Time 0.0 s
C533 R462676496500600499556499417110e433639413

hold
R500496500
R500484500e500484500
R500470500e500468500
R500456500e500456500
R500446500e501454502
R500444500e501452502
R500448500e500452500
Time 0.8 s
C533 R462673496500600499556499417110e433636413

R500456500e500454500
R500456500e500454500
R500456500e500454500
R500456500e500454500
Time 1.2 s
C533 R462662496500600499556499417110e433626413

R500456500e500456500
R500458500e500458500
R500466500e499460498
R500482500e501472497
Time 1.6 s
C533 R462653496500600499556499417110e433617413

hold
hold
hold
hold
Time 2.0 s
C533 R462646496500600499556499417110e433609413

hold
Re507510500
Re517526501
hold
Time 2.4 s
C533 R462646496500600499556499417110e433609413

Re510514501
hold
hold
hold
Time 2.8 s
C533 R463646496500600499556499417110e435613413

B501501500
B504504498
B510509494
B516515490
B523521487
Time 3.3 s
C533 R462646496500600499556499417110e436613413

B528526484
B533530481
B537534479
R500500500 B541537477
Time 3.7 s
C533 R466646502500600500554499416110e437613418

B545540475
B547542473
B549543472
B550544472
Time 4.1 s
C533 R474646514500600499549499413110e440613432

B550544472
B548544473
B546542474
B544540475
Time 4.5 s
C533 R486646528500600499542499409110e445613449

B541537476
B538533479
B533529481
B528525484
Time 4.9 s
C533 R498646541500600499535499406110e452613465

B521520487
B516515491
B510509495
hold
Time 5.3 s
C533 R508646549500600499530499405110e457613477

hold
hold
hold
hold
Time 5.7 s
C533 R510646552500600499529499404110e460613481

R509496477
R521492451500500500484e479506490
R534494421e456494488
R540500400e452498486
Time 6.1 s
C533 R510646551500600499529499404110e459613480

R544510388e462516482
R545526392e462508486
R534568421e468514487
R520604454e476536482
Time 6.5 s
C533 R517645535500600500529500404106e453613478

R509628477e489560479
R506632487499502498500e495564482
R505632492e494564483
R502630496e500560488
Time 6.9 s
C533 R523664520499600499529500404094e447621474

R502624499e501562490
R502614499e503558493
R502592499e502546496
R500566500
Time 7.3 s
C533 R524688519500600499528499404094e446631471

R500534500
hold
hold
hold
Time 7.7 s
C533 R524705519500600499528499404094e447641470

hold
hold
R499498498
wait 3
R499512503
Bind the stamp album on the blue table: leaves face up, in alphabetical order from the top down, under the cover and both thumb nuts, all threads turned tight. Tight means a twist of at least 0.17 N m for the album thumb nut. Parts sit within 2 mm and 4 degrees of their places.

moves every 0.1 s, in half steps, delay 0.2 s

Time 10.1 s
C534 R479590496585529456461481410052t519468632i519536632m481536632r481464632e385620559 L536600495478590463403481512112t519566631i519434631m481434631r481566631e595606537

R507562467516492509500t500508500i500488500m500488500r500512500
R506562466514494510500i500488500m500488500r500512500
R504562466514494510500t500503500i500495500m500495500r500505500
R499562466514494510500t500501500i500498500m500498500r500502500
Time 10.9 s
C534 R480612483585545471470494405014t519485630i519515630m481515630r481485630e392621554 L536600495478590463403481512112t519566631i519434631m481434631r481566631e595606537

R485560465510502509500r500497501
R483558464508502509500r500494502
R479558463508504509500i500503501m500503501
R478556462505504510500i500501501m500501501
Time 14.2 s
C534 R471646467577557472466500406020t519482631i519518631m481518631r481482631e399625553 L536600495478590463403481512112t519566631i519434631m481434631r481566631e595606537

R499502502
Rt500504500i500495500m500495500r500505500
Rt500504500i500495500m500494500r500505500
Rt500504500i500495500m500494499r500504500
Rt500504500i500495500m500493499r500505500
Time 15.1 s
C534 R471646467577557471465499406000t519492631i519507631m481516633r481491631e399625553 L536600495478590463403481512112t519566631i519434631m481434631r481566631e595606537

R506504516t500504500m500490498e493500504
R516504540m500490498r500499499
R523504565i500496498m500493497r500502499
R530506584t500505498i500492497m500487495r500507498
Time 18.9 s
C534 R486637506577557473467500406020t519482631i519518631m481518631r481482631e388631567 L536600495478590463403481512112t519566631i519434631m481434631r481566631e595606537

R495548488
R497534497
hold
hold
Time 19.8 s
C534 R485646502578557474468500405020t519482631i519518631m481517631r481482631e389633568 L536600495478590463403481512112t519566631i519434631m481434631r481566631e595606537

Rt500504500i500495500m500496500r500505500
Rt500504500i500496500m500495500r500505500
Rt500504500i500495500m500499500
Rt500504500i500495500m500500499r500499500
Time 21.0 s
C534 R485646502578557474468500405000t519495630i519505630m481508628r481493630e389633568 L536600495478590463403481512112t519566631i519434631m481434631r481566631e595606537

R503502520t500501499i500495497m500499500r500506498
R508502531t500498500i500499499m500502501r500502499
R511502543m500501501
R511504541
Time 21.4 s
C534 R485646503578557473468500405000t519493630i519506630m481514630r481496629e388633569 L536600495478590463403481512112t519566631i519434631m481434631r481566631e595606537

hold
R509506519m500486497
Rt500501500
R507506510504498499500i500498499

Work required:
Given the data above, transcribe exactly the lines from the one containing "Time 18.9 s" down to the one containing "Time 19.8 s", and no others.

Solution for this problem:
Time 18.9 s
C534 R486637506577557473467500406020t519482631i519518631m481518631r481482631e388631567 L536600495478590463403481512112t519566631i519434631m481434631r481566631e595606537

R495548488
R497534497
hold
hold
Time 19.8 s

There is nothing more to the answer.